Der Jude Nathan, dessen Frau und Kinder durch Kreuzritter ermordet werden, nimmt die Tochter eines sterbenden Freundes – ein zum Christentum konvertierter Moslem – an Kindesstatt an. Jahre später begnadigt der muslimische Sultan Saladin einen Kreuzritter, weil dieser seinem verschollenen Bruder ähnelt. Diese beiden guten Taten ermöglichen religionsübergreifend erst eine weitere gute Tat, nämlich dass eben dieser begnadigte Kreuzritter Nathans angenommene Tochter aus den Flammen seines brennenden Hauses rettet, jedoch von einem Juden keinen Dank annehmen will. Nathan akzeptiert die Beendigung der Kommunikation nicht, er bemüht sich inständig um einen Diskurs. Nur diesem Bestreben ist es schließlich zu verdanken, dass der dramatische Knoten gelöst werden kann.
„Lessing wollte ein Katalysator des guten Streits sein, der voranbringt“, erläutert Roland Stolte, Theologe und Vorsitzender des Verwaltungsdirektoriums der Stiftung House of One. „Katalysator eines guten Streits ist auch das House of One, für eine kluge Religionskritik, aber auch für eine kluge Kritik unter den Religionen und ebenso für eine kluge Kritik der Religionen an der Gesellschaft.“ Der Ort des House of One sei „zwischen den Stühlen“: ein Haus der Religionen, aber nicht bestimmten religiösen Institutionen zuzuordnen. „Es ist politisch, aber nicht Teil der Politik; es ist in der Mitte der Gesellschaft, geht aber nicht in ihr auf.“ Das House of One habe etwas „Subversives“. Und diese Wesensart ist es, die Religion davor bewahrt, sich allzu willfährig instrumentalisieren zu lassen von den Mächtigen der Welt. Und deswegen ist das House of One ein Zeichen des Widerspruchs und der Hoffnung, zur richtigen Zeit, am richtigen Ort.
Christian Bahlmann

House of One – Gertraudenstraße.

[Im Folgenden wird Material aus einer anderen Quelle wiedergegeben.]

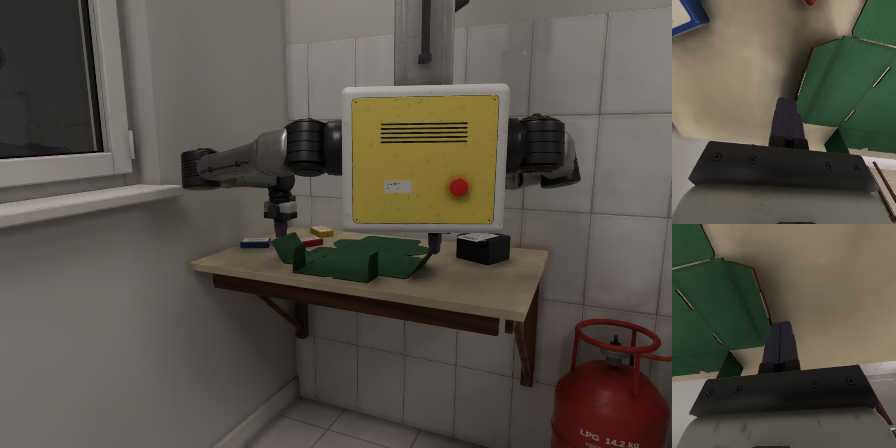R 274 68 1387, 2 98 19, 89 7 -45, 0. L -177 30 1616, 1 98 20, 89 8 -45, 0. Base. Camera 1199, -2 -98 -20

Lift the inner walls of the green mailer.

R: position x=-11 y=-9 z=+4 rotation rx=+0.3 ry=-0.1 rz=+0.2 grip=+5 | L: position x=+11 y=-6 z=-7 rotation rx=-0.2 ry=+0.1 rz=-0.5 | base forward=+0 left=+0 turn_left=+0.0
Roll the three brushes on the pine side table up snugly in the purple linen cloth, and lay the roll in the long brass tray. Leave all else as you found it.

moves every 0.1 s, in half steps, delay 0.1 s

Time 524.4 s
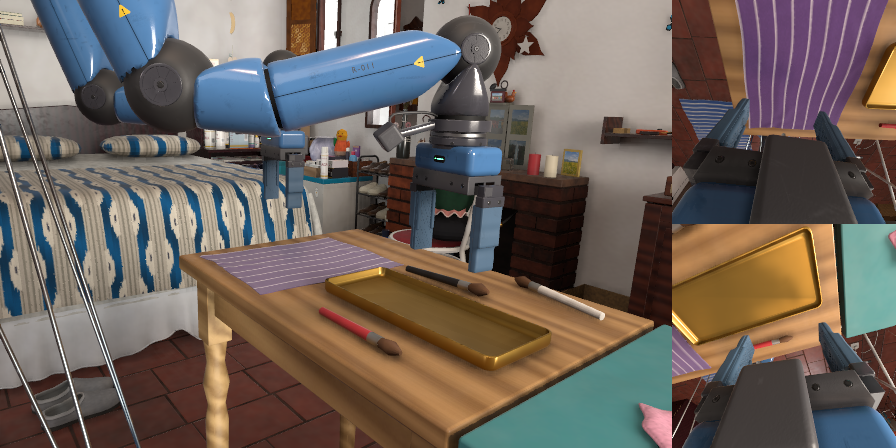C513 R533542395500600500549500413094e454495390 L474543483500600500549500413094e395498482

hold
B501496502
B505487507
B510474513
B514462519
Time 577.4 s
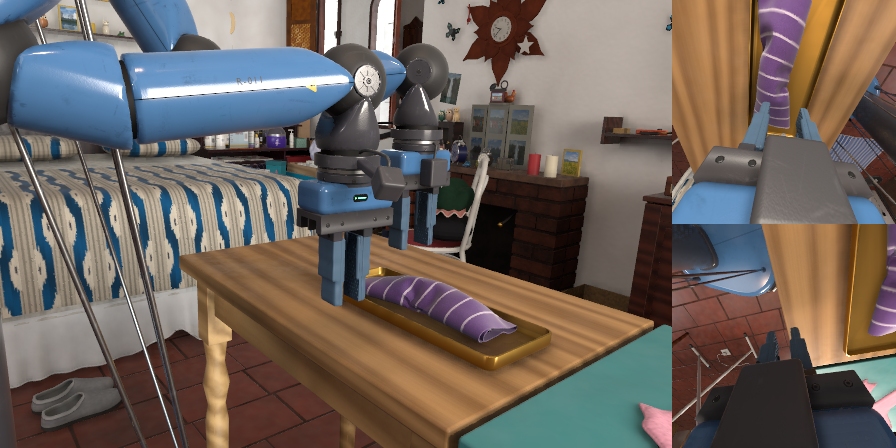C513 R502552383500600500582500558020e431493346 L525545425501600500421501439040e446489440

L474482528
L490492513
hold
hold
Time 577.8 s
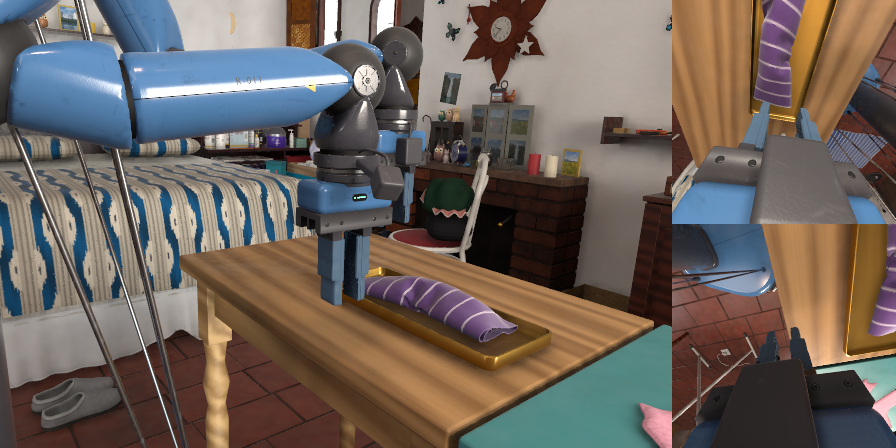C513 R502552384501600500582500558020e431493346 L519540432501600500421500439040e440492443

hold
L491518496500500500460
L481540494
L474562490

Foto: (c) Kuehn Malvezzi, Visualisierung Davide Abbonacci, Kuehn Malvezzi

Die Stiftung House of One
ging 2016 aus dem im Oktober 2011 gegründeten Verein „Bet- und Lehrhaus Petriplatz Berlin e.V.“ hervor. Gründungsmitglieder sind unter anderem die Jüdische Gemeinde zu Berlin, der evangelische Kirchenkreis Berlin-Stadtmitte und das Forum für Interkulturellen Dialog e.V. (als muslimischer Partner). Gemeinsam bauen Juden, Christen und Muslime ein Haus. Anfang 2021 soll der Bau beginnen. Als Zeitraum sind vier Jahre veranschlagt. Die Baukosten betragen etwa 47 Millionen Euro. Finanziert wird das Projekt durch die Bundesrepublik Deutschland, die Stadt Berlin und aus Spenden.

(Erschienen in der gedruckten Neuen Stadt, September/Oktober 2020)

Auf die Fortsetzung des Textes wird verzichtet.